Dopo Pasolini
17 décembre 2013
C'était une expo à laquelle j'hésitais à aller, Pasolini à la cinémathèque. Cet homme dont curieusement je ne connais pas toute l'œuvre, mais parce qu'un peu comme pour Virginia Woolf, je ne peux l'aborder que sur la pointe des pieds à cause des échos hurlants, et pas seulement son travail mais sa vie me touchent trop. Quand je suis en période fragile, je dois m'en tenir à distance respectueuse, ou n'aborder qu'à petite dose.
Et puis j'ai reçu une invitation en tant qu'abonnée au Monde Interactif comme ils disent.
Ce n'était pas refusable.
J'ai passé un excellent moment d'autant plus que la visite était guidée et notre guide très intéressante. Elle est même parvenue à m'apprendre quelques choses que j'ignorais.
Et puis je n'étais pas seule et même si celui qui m'accompagnait était porteur de nouvelles le concernant mitigées, c'était bon d'être deux.
Mais à présent au calme de la maisonnée où je reste la seule à veiller, les larmes sont les plus fortes. Je reste en colère et en deuil de la mort prématurée de celui qui avait encore tant à nous apporter. Plus que jamais cette phrase en tête "Nous avons tué le messager".
Et ces images poignantes de l'homme en pleine forme physique qui joue au foot et plutôt bien, à peine quelques temps avant. Images dont j'ignorais qu'elles servirent (mais en vain) au procés de son trop facile assassin, lequel pris plus tard pour plus long de prison d'avoir volé une Rolex que d'avoir (prétendument ?) occis un de nos frères prophétiques.
Il y a cette photo de Dino Pedriali que je ne parviens pour l'instant pas à retrouver parmi celles qui sont le plus souvent reprises : une chaise vide, dos à nous, au premier plan, sur laquelle la lumière fait quelques gammes, et à la table floue et flou Pasolini lisant (ou relisant, ou écrivant). Rien qu'y repenser me remet à pleurer.
Il y a ce que je ne comprends pas et perçois, à défaut d'en savoir plus, comme une bravade inutile et dangereuse : si l'on doit dénoncer quelque chose de politiquement brûlant il faut le faire d'un seul coup et non pas, surtout pas, dire J'ai les noms, je les dirai. Après être éliminé.
Il y a sur ce film (une interview je crois, un documentaire) de 1974 son regard de qui a aimé et s'est fait quitter et ne s'en remet pas.
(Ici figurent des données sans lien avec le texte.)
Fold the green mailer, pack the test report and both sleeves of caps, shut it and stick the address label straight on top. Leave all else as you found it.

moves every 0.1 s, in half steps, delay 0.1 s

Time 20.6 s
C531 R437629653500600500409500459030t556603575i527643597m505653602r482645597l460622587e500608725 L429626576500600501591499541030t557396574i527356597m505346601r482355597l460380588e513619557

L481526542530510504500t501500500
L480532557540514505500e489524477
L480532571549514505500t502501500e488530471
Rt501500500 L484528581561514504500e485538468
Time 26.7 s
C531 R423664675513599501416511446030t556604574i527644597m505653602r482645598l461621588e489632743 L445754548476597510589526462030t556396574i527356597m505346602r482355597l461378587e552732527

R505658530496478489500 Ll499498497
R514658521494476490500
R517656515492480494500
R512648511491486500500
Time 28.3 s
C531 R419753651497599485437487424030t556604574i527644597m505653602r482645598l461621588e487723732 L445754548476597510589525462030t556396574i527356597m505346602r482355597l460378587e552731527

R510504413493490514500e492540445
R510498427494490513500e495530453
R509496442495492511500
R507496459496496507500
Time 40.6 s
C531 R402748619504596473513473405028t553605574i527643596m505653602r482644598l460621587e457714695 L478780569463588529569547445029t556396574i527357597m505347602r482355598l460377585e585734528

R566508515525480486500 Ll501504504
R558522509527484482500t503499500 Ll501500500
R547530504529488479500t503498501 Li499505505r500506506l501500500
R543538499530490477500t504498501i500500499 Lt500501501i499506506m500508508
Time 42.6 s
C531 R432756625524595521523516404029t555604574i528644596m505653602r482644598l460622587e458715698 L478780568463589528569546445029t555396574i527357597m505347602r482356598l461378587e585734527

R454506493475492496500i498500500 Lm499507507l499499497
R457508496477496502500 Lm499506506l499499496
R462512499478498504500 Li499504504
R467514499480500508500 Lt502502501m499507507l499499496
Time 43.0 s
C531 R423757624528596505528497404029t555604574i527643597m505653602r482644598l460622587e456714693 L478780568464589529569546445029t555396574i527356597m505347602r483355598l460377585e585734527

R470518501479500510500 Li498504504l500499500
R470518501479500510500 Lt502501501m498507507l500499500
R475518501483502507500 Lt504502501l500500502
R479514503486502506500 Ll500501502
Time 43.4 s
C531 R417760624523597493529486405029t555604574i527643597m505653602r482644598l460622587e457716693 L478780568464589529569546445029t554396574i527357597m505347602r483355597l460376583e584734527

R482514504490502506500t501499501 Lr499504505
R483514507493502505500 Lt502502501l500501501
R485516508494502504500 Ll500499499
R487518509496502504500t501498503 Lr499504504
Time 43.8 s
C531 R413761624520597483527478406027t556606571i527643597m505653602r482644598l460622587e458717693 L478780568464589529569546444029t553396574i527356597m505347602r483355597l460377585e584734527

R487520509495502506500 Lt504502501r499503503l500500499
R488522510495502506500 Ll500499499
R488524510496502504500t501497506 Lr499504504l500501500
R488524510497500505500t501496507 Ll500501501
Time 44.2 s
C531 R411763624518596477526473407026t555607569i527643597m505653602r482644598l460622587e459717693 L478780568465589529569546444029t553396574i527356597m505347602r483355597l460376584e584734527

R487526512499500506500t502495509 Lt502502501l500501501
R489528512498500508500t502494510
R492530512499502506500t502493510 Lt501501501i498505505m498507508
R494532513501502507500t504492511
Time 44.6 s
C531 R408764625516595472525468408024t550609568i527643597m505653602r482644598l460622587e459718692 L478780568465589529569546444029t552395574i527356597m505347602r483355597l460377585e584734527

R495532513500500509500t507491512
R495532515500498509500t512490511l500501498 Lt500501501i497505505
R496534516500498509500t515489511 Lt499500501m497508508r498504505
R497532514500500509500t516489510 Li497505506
Alors on s'intéresse d'autant plus à la marche du monde, n'est-ce pas ?
Peut-être au fond que je n'ai pas rêvé, que quelque chose de cet ordre s'est joué, qu'après tout.
Ce qui doit rester : l'éloge funèbre crié par Moravia, que sinon il pleurerait, son apreté désespérée. Et que c'est le poète qu'il salue en dernier. La poèsie prédomine. Sa rareté.
J'avais douze ans et le temps presse.
* * *
Pour ne pas achever une bonne journée sur de sombres pensées qui ne vont rien changer, j'écoute London Grammar, ma découverte du jour, une chanteuse dont je trouve la coiffure désespérante mais subis le charme de la voix. Mais celle de Moravia s'y surimpressionne. E di poeta non ci sono tanti nel mondo.